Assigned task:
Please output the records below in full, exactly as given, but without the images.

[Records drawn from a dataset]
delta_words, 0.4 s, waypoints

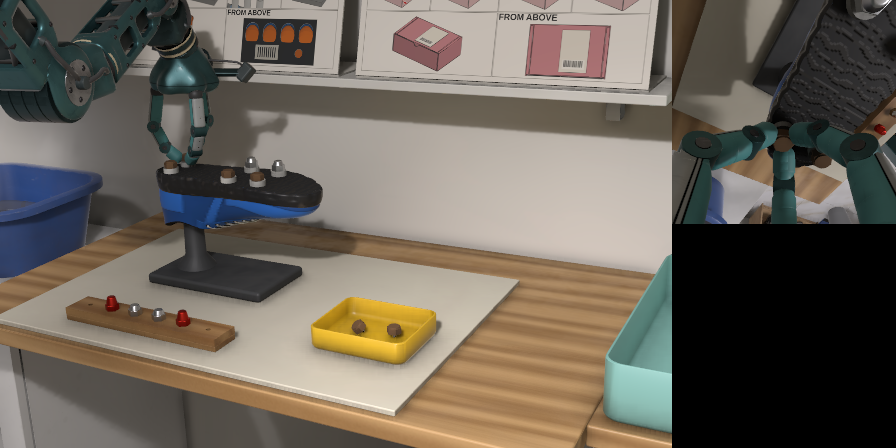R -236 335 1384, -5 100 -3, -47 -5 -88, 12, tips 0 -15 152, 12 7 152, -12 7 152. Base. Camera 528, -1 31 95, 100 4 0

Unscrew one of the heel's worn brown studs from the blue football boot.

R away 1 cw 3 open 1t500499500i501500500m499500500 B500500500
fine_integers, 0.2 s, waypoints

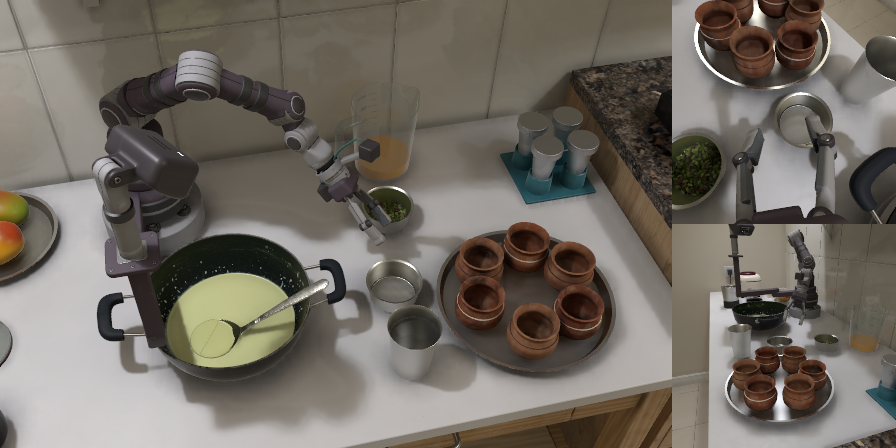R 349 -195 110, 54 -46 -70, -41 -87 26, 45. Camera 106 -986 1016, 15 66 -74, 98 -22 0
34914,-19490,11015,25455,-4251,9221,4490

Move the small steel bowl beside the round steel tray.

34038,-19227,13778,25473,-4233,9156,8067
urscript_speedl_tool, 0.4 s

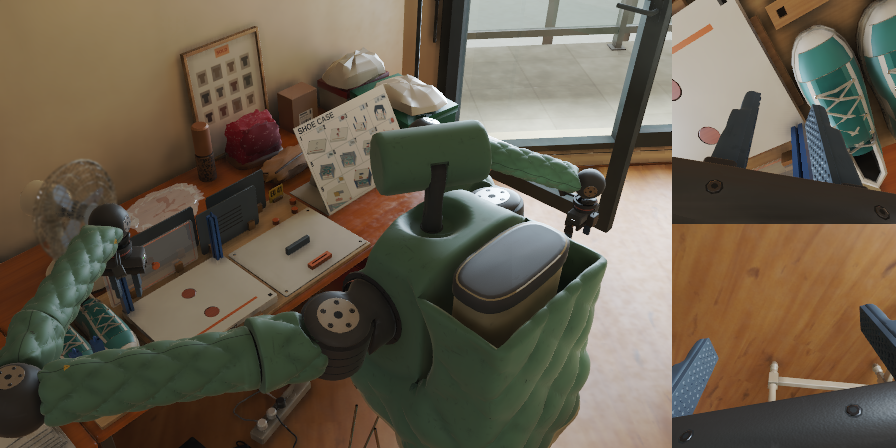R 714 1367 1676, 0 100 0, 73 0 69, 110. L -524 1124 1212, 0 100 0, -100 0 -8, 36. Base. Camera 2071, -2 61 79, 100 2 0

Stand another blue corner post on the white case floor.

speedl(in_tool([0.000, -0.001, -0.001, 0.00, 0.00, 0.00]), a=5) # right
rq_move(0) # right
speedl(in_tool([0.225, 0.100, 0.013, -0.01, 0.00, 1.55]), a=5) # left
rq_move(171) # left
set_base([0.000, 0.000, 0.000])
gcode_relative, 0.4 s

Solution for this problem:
delta_words, 0.4 s, waypoints

R -236 335 1384, -5 100 -3, -47 -5 -88, 12, tips 0 -15 152, 12 7 152, -12 7 152. Base. Camera 528, -1 31 95, 100 4 0

Unscrew one of the heel's worn brown studs from the blue football boot.

R away 1 cw 3 open 1t500499500i501500500m499500500 B500500500
fine_integers, 0.2 s, waypoints

R 349 -195 110, 54 -46 -70, -41 -87 26, 45. Camera 106 -986 1016, 15 66 -74, 98 -22 0
34914,-19490,11015,25455,-4251,9221,4490

Move the small steel bowl beside the round steel tray.

34038,-19227,13778,25473,-4233,9156,8067
urscript_speedl_tool, 0.4 s

R 714 1367 1676, 0 100 0, 73 0 69, 110. L -524 1124 1212, 0 100 0, -100 0 -8, 36. Base. Camera 2071, -2 61 79, 100 2 0

Stand another blue corner post on the white case floor.

speedl(in_tool([0.000, -0.001, -0.001, 0.00, 0.00, 0.00]), a=5) # right
rq_move(0) # right
speedl(in_tool([0.225, 0.100, 0.013, -0.01, 0.00, 1.55]), a=5) # left
rq_move(171) # left
set_base([0.000, 0.000, 0.000])
gcode_relative, 0.4 s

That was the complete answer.